The print apparatus sensor 400 comprises a sensing beam source 402 to produce a sensing beam 404. In some examples and as depicted, the print apparatus sensor 400 further comprises an optical device such as a collimator 430 to collimate the sensing beam 404 produced by the sensing beam source 402. The collimated beam 404 is directed towards a first beam redirector, which in this example is in the form of a first folding mirror 432 angled to direct the collimated beam 404 towards the reflective component 406. The portion 410 of the beam 404 reflected by the reflective component 406 is directed towards a second beam redirector, which in this example is in the form of a second folding mirror 434. The second folding mirror 434 is angled to direct the reflected portion 410 towards a beam manipulation element such as a focusing lens 436 to focus the reflection portion 410 on the detector 408.

At least one of the collimator 430, first and second folding mirrors 432,434 and the focusing lens 436 may define an optical assembly for directing the sensing beam 404 between the sensing beam source 402 and the detector 408 via the reflective element 406. The folding mirrors 432, 434 may allow for the assembly to be compact, and/or have a suitable form factor of integration in print apparatus. In some examples, as depicted by FIG. 4, the sensing beam source 402, the detector 408 and the optical assembly are housed in a common housing 438. The common housing 438 may comprise a cover, or otherwise be fully enclosed, to protect its internal components (i.e., the sensing beam source 402, the detector 408 and the optical assembly). A cover or the like is not shown in FIG. 4 to provide a view of the internal components supported by the common housing 438. An aperture may be provided within such a cover to allow the sensing beam 404 to exit the print apparatus sensor 400 and allow the reflected portion 410 to enter the print apparatus sensor 400. The common housing 438 may provide mechanical stability to ensure proper alignment of the internal components is maintained while the print apparatus is being transported or is in use. The common housing 438 may be secured to an appropriate part of the print apparatus so that the beam may, in use, be incident on the reflective element 406 of the component (e.g., the reflector for reflecting the scanning laser beam described above).
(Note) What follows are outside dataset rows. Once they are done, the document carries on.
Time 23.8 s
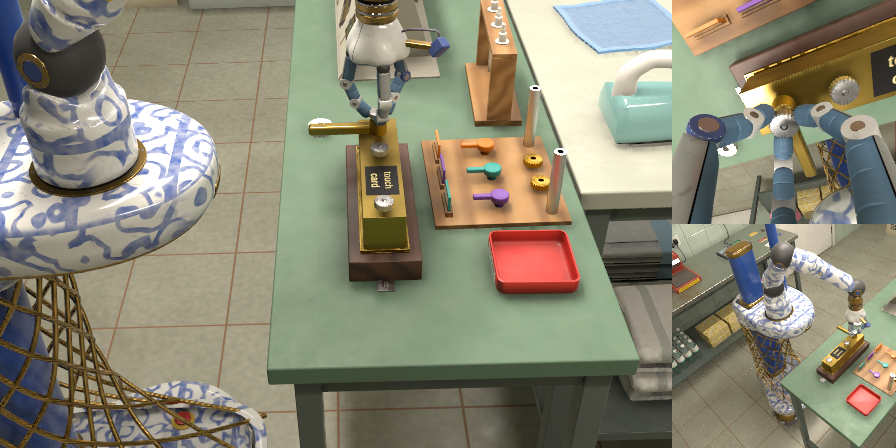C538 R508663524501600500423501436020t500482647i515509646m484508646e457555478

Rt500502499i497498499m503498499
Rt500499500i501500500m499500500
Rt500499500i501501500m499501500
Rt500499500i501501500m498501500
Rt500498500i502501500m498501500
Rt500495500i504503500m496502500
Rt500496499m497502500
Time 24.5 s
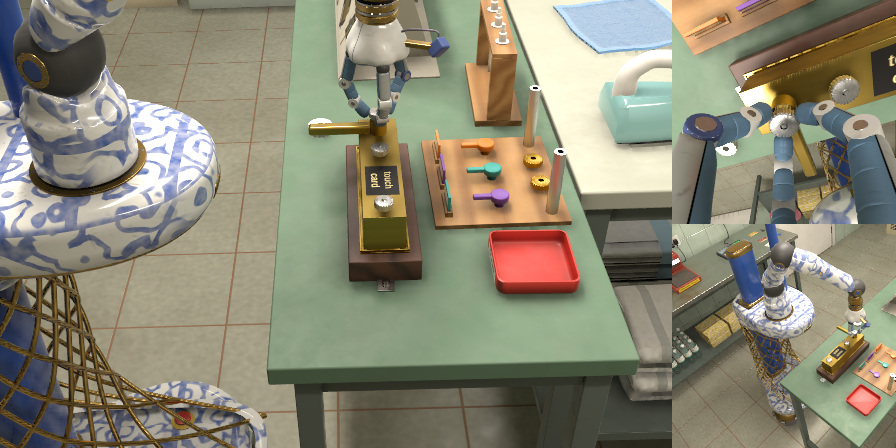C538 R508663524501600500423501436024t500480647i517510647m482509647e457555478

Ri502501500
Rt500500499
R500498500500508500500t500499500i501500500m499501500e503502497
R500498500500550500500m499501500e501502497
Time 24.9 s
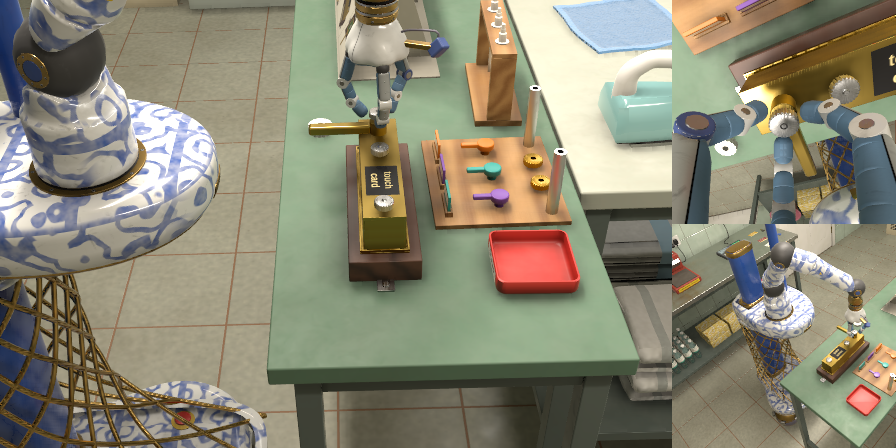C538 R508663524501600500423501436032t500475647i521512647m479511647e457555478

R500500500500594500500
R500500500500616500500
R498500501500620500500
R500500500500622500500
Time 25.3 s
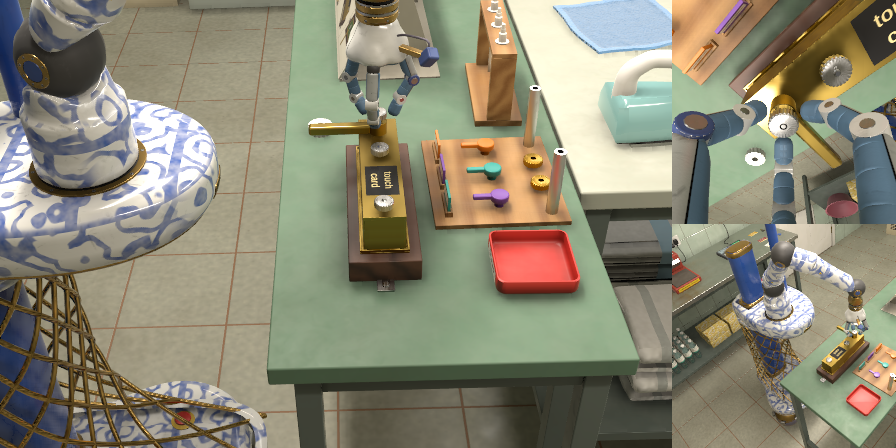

FIG. 5 is a flowchart of an example method 500, which may be a computer-implemented method, which may be implemented as part of or in conjunction with the method 100 described in relation to FIG. 1.

As explained previously, the orientation of a reflective component may be indicative of a rotational angle and a bending state of the reflective component, where the reflective component is for directing a scanning laser beam towards a photoconductive plate of the print apparatus. In other examples, the reflective component may comprise a portion of, or be mounted on, such a print apparatus component.

In this example, the method 500 comprises, in block 502, obtaining an indication of the rotational angle of the reflective component based on a determination of a detected location of the portion of the sensing beam with respect to a first axis of the sensing region.

Block 504 comprises obtaining an indication of the bending state of the reflective component based on a determination of a detected location of the portion of the sensing beam with respect to a second, axis of the sensing region, where the first and second axes are perpendicular. The first and second axes may refer to the X and Y axes depicted on the detector 208 of FIG. 2. Accordingly and still with reference to FIG. 2, rotation and/or bending of the reflective element 206 may direct the reflected portion 210 to be detected at a certain location on the detector, which may be indicative of the rotational angle and/or bending state of the reflective component 306 depicted in FIG. 3. Although

FIG. 5 depicts both of the blocks 502 and 504 being implemented before the method 500 proceeds to one of the subsequent blocks (e.g., blocks 506 or 510), in some examples, one of the blocks 502 and 504 may be skipped while the other of the blocks 502 and 504 may be implemented before proceeding to one of the subsequent blocks (e.g., blocks 506 or 510).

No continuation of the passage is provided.